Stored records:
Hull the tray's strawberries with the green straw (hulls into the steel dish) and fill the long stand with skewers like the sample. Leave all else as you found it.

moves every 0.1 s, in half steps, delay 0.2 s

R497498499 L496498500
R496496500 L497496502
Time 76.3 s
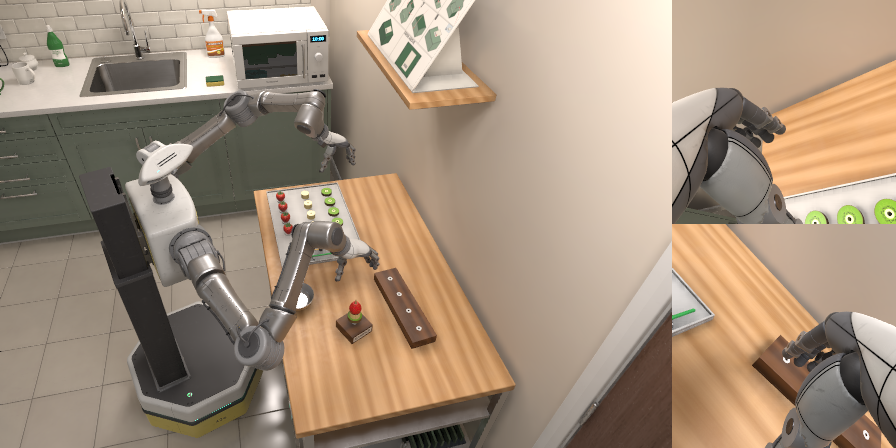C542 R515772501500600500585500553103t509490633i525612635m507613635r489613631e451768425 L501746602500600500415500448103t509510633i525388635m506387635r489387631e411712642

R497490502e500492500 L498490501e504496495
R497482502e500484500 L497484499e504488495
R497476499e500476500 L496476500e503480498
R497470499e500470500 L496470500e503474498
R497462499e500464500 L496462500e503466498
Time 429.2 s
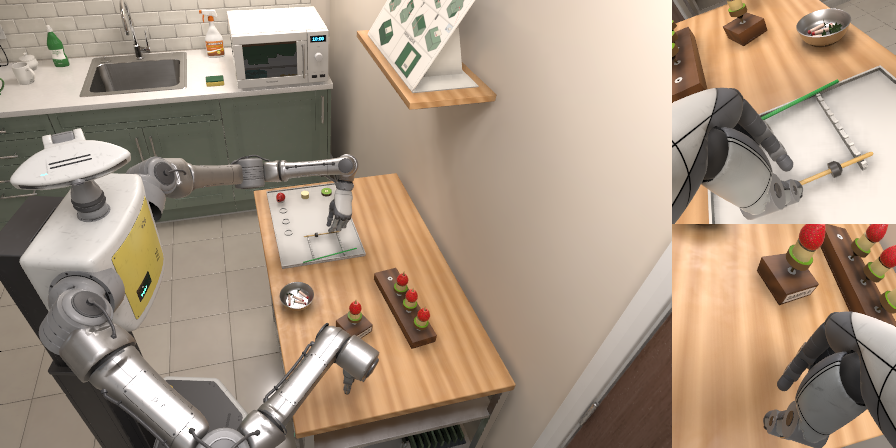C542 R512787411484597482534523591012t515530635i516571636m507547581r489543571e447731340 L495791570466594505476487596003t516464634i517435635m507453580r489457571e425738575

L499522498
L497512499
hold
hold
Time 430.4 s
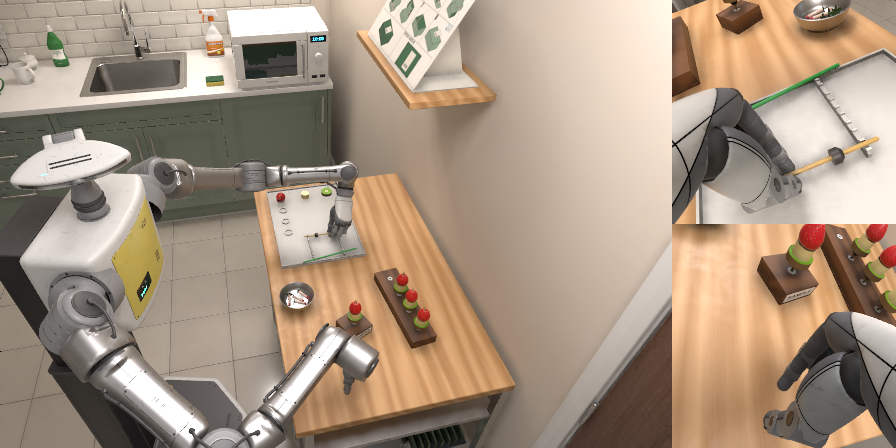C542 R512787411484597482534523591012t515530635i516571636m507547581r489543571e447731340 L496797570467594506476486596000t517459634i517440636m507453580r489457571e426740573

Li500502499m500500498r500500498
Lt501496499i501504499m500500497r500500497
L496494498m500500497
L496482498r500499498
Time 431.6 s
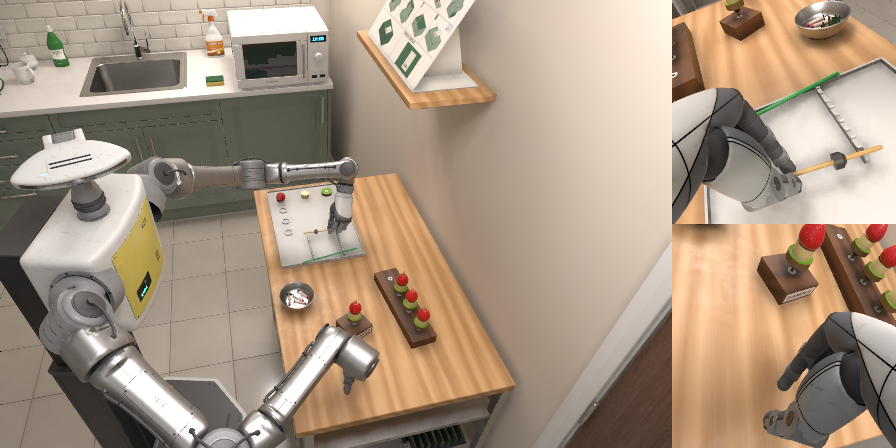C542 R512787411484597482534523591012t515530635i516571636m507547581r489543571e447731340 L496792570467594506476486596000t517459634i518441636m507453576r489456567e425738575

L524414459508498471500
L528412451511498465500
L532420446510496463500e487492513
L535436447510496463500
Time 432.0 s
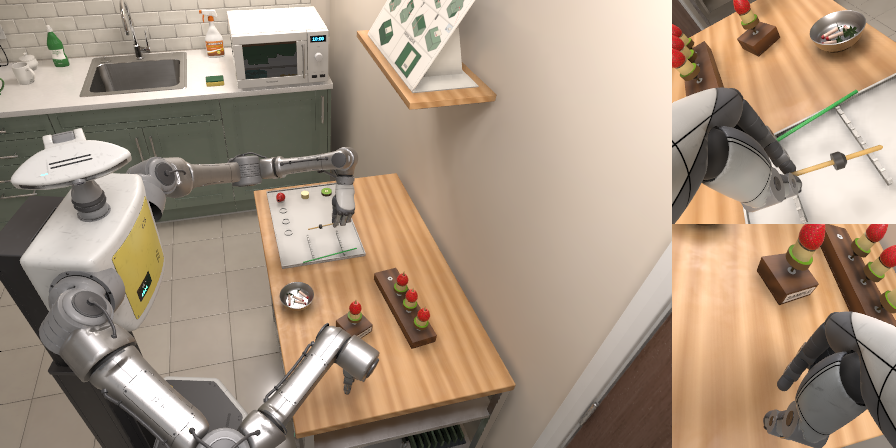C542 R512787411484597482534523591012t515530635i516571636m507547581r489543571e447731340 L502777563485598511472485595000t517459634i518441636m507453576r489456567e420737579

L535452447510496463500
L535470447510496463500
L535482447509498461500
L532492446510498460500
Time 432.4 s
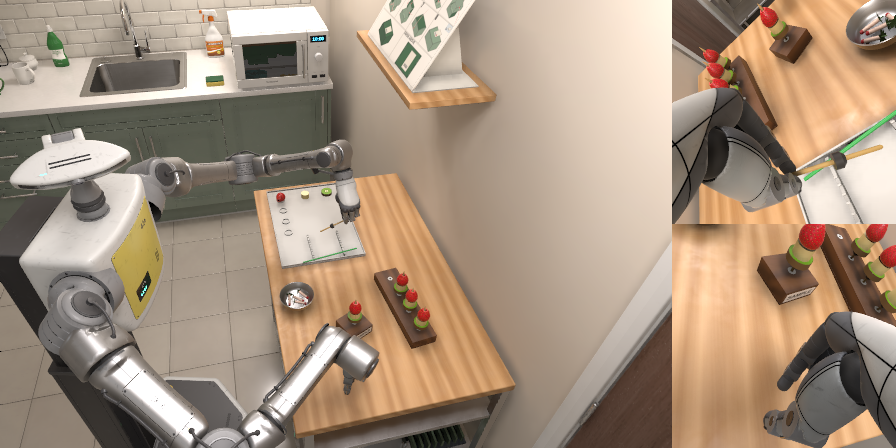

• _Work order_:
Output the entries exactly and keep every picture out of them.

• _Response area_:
Hull the tray's strawberries with the green straw (hulls into the steel dish) and fill the long stand with skewers like the sample. Leave all else as you found it.

moves every 0.1 s, in half steps, delay 0.2 s

R497498499 L496498500
R496496500 L497496502
Time 76.3 s
C542 R515772501500600500585500553103t509490633i525612635m507613635r489613631e451768425 L501746602500600500415500448103t509510633i525388635m506387635r489387631e411712642

R497490502e500492500 L498490501e504496495
R497482502e500484500 L497484499e504488495
R497476499e500476500 L496476500e503480498
R497470499e500470500 L496470500e503474498
R497462499e500464500 L496462500e503466498
Time 429.2 s
C542 R512787411484597482534523591012t515530635i516571636m507547581r489543571e447731340 L495791570466594505476487596003t516464634i517435635m507453580r489457571e425738575

L499522498
L497512499
hold
hold
Time 430.4 s
C542 R512787411484597482534523591012t515530635i516571636m507547581r489543571e447731340 L496797570467594506476486596000t517459634i517440636m507453580r489457571e426740573

Li500502499m500500498r500500498
Lt501496499i501504499m500500497r500500497
L496494498m500500497
L496482498r500499498
Time 431.6 s
C542 R512787411484597482534523591012t515530635i516571636m507547581r489543571e447731340 L496792570467594506476486596000t517459634i518441636m507453576r489456567e425738575

L524414459508498471500
L528412451511498465500
L532420446510496463500e487492513
L535436447510496463500
Time 432.0 s
C542 R512787411484597482534523591012t515530635i516571636m507547581r489543571e447731340 L502777563485598511472485595000t517459634i518441636m507453576r489456567e420737579

L535452447510496463500
L535470447510496463500
L535482447509498461500
L532492446510498460500
Time 432.4 s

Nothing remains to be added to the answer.